Laonome japonica Marenzeller, 1885 , Nagasaki, Japan (holotype, NHMW 1959 View Materials ).
Paralaonome japonica: Bush (1905, generic revision).
Sabellastarte indica: Fauvel, 1936 , Japan.
Sabellastarte japonica: Imajima and Hartman, 1964 , Japan; Morton and Morton, 1983, Hong Kong [not plate 9E, = Branchiomma , and not Benham, 1916 = S. australiensis ].
Additional material. Japan, Nagasaki (NHMW 1958); China, Xiamen (Amoy, ZMUU 332/3647); Hong Kong, Cape Aguilar (NMMW.Z.1989.117.0043–45, five specimens coll. A.S.Y.M.); south Viet Nam, Iles Condore (coll. by Harmoud in 1877, MNHN A246 as S. indica ); Australia, Northern Territories, Darwin, Fanny Bay (NTM W.3843 as S. indica ) and Coburg Peninsula (NTM W.372 as S. indica ).
The following description is based on the holotype of S. japonica (Marenzeller) . The first data in parentheses are from one of the largest specimens from Hong Kong and the second from the largest of the Australian specimens ( NTM W.3843) .
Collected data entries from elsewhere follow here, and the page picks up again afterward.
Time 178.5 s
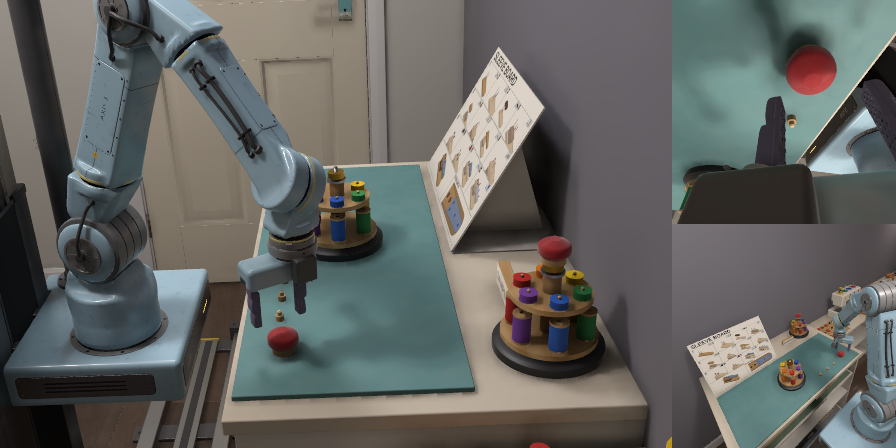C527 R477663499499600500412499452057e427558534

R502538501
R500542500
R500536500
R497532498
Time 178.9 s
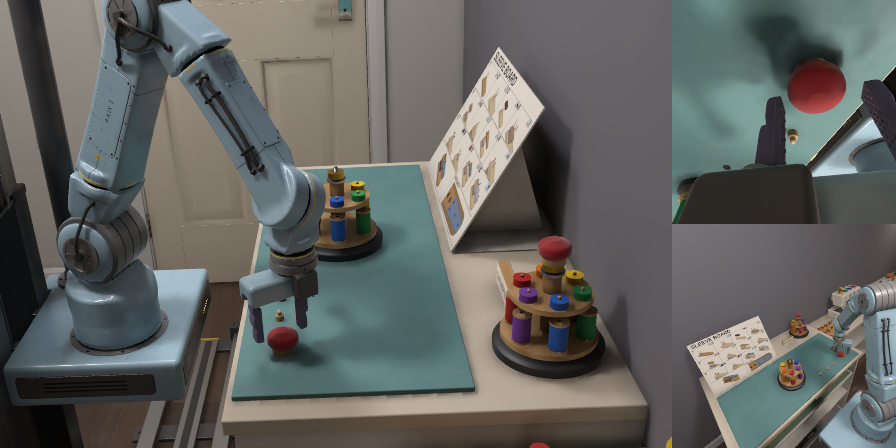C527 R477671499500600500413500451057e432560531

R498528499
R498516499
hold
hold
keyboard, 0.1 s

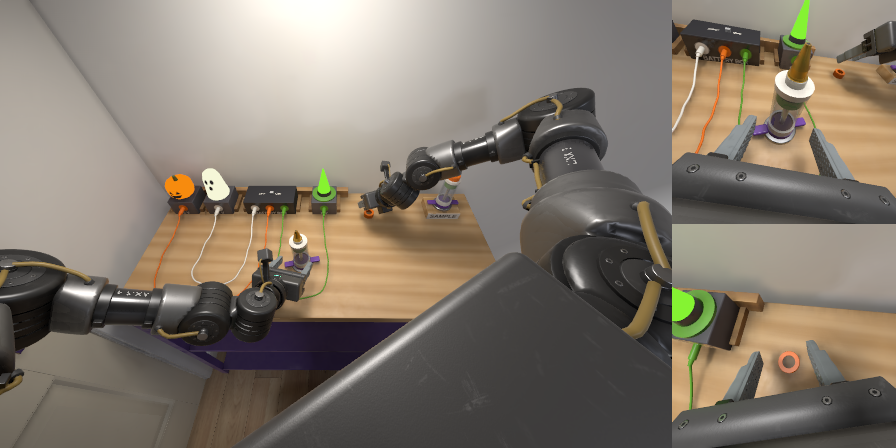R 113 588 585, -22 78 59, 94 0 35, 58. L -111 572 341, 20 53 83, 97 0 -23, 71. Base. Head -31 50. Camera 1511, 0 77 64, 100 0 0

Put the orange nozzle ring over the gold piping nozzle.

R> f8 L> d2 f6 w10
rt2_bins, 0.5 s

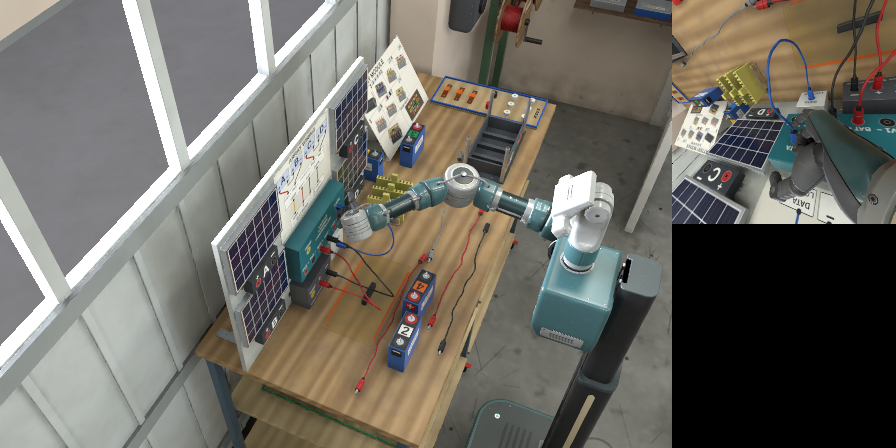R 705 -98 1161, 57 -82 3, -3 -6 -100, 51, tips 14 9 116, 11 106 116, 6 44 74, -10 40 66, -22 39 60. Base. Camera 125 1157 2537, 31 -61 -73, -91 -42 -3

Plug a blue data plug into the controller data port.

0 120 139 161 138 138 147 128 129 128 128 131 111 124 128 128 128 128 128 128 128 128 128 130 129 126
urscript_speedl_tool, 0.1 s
Description. Body without crown 135 (144, 120) mm long, 14 (13, 9) mm wide with about 170 segments of which eight (eight, seven) are thoracic (figure 7A); crown 50 (27, 42) mm long with short base 5.7 mm long (lateral measurement), involuted ventrally to 1.5 (2, 1.5) whorls, dorsal margins with narrow D-shaped flanges near vestigial interradiolar web, length of web less than length of typical thoracic ventral shield (figure 7B); crown radioles about 140 (130, 80) each side, many interdigitating, round or subquadrangular in cross-section (figure 7E, F) but with paired ridges near web (figure 7D), tips beyond pinnules short and blunt (figure 7G); slender dorsal lips about 15 (15, 18) mm long, each grooved, with midrib support, posterior part of its dorsal lamella joining dorsal-most rachis (no pinnular support); thorax a little longer than wide (Marenzeller, 1885, recorded wider than long), last thoracic torus 0.5 length of first; first segment about twice (2.5, 1.5) as long as following thoracic segments (viewed laterally and discounting height of collar); dorsal and dorso-lateral collar margins flared, undulating and well above junction of crown and thorax, with distinct notch above each deep collar pocket flanking midline (figure 7B, holotype lacks notch above right pocket); ventral collar forming two blunt overlapping lappets and involuted medially (figure 7C); anterior margin of first ventral shield more or less straight, with a medial projection towards collar cleft and embayed each side of midline; first shield about 1.5 times length of others in thorax; all thoracic tori except the first indenting sides of ventral shields; thoracic fascicles short and thick (as in Sabellastarte magnifica ), thoracic parapodium 7 with 97 chaetae and 111 uncini; both superior and inferior chaetae of thorax and abdomen with slender shafts and fine, numerous (dense) surface teeth above narrow knee (figure 7); each abdominal uncinus with more slender neck (figure 7L) than thoracic uncinus (figure 7K), both types of uncini with crest of very fine teeth, and shaft to breast as long as breast to crest; abdominal fascicle 34 with about 60 chaetae and 45 uncini; interramal spots small and round in abdomen, obliquely elongate in thorax; tube not present with holotype but Hong Kong specimens with muco-silt above substratum.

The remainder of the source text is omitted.